Let’s talk about awareness. A lot of coaches think awareness is the ultimate way of insulating yourself from the fucked-upness of the universe. If you recognize the pressures you’re under, you can take steps to keep them from crushing you.
And that’s true, kind of. It’s a good thing to understand the context you’re in, no doubt about it. But awareness isn’t protection. It’s one more semi-adequate tool in a capitalist society that’s bad for our souls. Often, all “awareness” does is give you an explanation for why you feel so awful. It does not make the awful go away.
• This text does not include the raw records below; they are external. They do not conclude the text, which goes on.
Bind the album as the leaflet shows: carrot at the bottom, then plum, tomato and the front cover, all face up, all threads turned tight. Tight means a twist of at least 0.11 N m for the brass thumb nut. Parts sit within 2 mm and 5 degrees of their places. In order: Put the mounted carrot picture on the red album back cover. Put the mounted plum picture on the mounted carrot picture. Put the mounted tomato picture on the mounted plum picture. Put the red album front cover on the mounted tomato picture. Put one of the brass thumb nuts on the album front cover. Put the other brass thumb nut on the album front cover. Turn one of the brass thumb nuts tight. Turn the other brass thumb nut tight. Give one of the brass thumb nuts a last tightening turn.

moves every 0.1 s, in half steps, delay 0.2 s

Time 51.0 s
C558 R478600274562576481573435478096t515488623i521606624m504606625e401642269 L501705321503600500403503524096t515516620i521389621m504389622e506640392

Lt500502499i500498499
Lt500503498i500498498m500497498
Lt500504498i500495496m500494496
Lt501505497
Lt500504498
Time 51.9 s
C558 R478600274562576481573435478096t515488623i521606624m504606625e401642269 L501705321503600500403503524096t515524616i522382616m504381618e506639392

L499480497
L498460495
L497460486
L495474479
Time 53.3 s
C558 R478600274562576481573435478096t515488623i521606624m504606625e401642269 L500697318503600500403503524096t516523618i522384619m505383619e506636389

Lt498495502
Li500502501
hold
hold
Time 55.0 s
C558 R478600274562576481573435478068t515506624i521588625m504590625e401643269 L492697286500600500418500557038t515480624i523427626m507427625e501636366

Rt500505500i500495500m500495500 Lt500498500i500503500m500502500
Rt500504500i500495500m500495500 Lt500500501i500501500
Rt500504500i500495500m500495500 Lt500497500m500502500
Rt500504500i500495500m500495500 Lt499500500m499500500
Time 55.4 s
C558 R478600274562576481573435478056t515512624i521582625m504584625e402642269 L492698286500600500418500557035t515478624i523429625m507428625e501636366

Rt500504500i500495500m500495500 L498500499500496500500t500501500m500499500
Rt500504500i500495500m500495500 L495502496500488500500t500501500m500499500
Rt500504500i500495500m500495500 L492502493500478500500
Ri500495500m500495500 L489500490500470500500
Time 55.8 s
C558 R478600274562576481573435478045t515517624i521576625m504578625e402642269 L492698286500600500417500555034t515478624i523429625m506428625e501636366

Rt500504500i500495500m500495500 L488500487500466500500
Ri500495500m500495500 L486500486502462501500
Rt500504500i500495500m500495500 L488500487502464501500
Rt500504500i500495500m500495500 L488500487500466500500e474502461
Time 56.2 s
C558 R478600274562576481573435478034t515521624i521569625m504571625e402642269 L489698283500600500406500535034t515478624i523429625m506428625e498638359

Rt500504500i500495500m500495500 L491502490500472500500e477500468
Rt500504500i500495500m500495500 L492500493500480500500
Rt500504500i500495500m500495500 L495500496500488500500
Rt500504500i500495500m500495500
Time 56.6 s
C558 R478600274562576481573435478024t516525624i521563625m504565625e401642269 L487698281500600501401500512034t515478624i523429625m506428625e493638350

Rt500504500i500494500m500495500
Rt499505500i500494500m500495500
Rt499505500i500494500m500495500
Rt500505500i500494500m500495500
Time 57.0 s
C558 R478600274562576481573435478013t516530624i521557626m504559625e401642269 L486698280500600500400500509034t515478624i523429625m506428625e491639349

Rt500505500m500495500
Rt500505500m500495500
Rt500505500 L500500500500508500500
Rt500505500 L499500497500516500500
What makes the awful going away is doing something to change your context. Stepping away from business as usual. Getting involved in politics or activism. Writing your own fiction when mainstream authors exclude you. (my older kid is obsessed with The Defectives.) Or, you know, expressing your anger when commercial storytellers break your heart.
Here is a personal anecdote about awareness. I’ve always read about the importance of role models for kids. Of how hard it is to be a black kid or an Asian kid – or a girl – and not have any superheroes that look like you. It is bad for kids not to see any heroes that look like them. There is research and everything. I am entirely aware of that.
Last year, for my birthday, my husband got me Ms. Marvel Volume 1: No Normal for my birthday. That’s the one where a Pakistani American girl becomes a superhero. It sat unread for two weeks because every time I opened the book I cried. I cried the entire time I read it. A superhero who looked like me. Really, really looked like me. Kamala Khan could be my much hotter younger sister.
I didn’t even know I’d been hurt until something made it better. I thought my awareness somehow kept me from being one of the little brown girls who was hurt by the lack of representation. 45 minutes of cry-reading disproved that one.
(image above is teenage Alanna, who I now know was badly in need of a superhero that looked like her)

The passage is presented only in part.